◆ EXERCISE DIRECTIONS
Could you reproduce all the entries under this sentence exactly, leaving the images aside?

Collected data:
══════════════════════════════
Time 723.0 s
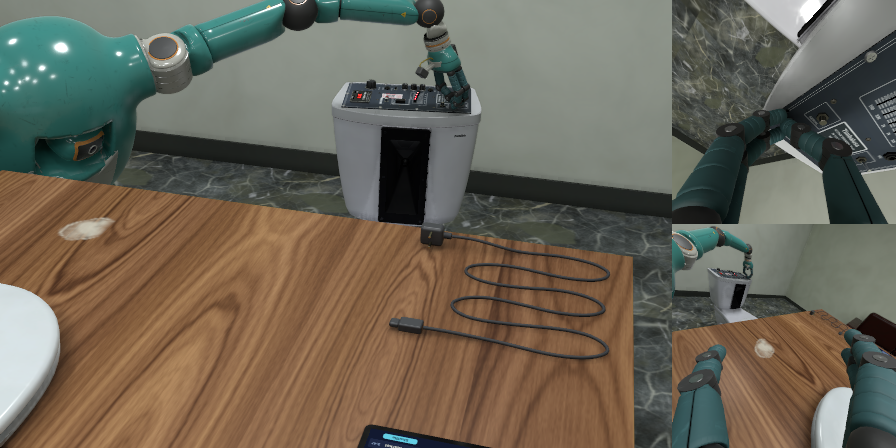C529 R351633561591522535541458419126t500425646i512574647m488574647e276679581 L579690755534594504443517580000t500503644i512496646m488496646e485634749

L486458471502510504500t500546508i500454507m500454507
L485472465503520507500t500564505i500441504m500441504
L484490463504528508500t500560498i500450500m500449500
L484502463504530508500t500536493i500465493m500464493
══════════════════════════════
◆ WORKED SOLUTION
Time 723.0 s
C529 R351633561591522535541458419126t500425646i512574647m488574647e276679581 L579690755534594504443517580000t500503644i512496646m488496646e485634749

L486458471502510504500t500546508i500454507m500454507
L485472465503520507500t500564505i500441504m500441504
L484490463504528508500t500560498i500450500m500449500
L484502463504530508500t500536493i500465493m500464493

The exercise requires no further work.